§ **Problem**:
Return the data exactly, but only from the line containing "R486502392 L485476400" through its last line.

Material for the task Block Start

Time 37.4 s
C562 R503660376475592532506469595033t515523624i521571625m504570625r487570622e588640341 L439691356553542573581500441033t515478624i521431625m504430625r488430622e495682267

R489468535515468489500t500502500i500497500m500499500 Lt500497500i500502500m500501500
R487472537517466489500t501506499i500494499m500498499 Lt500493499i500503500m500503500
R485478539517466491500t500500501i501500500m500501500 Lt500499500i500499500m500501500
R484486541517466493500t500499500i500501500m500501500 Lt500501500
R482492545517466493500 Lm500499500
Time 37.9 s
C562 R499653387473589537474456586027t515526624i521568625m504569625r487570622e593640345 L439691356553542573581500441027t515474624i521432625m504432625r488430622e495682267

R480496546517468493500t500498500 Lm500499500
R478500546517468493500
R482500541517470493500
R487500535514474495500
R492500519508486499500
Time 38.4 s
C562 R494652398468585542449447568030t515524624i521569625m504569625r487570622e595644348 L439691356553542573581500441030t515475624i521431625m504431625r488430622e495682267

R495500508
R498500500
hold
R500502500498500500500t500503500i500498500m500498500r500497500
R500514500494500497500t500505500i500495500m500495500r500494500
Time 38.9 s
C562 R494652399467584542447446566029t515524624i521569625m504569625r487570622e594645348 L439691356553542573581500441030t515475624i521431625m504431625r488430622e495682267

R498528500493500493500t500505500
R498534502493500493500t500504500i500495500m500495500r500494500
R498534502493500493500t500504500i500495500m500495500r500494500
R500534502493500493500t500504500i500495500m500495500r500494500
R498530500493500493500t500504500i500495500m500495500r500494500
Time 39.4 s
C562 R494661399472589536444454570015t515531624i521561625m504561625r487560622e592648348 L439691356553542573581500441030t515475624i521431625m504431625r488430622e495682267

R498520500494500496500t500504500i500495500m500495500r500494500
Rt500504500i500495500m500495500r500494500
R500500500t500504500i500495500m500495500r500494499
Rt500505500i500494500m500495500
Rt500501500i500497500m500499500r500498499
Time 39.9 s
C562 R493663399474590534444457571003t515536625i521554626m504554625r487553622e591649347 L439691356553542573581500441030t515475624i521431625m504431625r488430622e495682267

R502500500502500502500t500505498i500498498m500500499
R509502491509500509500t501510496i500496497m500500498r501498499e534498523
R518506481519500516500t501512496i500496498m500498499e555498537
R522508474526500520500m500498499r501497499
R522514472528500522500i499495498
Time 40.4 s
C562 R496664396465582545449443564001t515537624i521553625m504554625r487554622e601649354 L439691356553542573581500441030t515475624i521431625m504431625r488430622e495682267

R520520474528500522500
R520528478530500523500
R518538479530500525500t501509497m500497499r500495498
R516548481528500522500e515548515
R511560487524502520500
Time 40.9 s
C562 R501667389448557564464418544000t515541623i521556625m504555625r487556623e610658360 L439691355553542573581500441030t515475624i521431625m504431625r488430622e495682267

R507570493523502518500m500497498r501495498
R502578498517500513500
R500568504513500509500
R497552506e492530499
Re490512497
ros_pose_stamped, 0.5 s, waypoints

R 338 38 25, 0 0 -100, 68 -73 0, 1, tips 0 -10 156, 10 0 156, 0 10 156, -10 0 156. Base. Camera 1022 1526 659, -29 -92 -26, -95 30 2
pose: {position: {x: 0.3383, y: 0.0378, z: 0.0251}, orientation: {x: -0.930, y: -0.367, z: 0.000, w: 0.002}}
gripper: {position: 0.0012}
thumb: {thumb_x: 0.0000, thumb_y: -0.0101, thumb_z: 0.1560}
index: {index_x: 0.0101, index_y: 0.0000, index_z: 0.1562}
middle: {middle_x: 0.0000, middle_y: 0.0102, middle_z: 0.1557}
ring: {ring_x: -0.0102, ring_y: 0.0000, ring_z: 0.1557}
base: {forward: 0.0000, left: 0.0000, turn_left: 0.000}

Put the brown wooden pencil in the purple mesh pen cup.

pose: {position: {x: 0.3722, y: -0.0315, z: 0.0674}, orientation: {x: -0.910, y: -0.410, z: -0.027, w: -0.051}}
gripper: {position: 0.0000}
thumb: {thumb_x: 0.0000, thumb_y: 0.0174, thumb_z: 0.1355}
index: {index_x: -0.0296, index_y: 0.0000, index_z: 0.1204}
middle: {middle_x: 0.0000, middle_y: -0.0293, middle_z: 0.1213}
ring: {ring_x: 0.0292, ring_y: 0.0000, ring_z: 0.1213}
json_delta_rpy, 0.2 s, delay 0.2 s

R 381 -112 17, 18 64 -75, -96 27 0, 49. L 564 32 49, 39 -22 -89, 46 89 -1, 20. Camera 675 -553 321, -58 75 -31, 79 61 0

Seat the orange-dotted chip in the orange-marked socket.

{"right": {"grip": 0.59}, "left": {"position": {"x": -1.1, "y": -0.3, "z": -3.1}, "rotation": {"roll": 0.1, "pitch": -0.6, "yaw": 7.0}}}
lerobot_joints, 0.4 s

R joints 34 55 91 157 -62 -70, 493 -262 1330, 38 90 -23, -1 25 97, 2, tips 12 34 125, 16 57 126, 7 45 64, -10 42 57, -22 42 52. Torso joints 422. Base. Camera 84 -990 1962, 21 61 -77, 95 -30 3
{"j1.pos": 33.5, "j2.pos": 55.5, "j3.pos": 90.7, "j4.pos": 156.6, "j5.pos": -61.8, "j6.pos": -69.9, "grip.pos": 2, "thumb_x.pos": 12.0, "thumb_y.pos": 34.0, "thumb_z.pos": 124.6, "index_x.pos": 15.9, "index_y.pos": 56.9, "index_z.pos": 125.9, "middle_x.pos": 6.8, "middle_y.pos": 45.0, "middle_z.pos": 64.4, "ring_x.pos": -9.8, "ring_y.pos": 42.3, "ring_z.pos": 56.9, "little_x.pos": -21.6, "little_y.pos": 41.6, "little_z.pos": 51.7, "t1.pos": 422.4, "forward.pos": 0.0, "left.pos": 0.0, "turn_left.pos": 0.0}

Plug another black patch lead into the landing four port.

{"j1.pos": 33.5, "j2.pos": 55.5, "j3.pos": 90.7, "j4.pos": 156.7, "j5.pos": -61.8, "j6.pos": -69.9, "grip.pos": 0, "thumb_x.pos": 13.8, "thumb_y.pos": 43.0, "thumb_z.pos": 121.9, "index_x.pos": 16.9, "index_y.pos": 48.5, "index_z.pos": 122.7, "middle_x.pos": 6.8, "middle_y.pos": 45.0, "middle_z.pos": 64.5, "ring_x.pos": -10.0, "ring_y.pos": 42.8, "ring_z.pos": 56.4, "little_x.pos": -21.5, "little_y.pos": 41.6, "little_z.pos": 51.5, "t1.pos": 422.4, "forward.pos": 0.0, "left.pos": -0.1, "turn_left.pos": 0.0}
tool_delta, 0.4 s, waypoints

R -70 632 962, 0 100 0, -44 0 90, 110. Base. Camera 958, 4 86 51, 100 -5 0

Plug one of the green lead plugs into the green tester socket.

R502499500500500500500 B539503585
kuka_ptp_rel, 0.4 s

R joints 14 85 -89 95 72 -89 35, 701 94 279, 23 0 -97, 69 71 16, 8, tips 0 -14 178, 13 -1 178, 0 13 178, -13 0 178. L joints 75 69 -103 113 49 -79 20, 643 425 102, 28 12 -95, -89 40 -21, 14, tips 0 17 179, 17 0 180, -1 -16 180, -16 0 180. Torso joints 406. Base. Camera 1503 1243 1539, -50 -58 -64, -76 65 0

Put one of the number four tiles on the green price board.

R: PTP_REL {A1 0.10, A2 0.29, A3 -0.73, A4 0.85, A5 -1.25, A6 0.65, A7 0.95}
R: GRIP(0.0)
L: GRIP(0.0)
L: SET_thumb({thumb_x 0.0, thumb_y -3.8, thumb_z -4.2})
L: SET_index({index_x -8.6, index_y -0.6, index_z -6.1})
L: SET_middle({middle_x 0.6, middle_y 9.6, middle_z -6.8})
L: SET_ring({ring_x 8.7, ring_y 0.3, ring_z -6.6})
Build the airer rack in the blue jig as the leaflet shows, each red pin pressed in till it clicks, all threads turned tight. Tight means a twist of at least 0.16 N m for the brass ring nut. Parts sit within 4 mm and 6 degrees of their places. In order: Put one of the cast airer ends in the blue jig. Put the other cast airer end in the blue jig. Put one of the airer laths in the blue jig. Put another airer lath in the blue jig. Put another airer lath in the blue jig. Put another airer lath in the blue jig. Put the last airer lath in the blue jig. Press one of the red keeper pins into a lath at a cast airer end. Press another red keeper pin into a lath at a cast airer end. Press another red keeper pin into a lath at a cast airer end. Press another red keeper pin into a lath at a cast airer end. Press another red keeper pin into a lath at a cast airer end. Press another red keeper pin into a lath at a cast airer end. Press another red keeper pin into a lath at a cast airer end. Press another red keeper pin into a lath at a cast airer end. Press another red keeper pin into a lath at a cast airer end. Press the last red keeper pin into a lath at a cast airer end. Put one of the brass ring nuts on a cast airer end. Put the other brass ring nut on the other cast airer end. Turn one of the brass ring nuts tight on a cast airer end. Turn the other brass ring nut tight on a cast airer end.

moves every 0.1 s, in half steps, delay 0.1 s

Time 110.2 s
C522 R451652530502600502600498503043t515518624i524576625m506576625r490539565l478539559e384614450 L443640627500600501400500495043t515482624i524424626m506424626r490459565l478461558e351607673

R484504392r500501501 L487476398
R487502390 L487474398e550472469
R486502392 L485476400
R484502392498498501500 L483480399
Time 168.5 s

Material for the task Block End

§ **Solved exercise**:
R486502392 L485476400
R484502392498498501500 L483480399
Time 168.5 s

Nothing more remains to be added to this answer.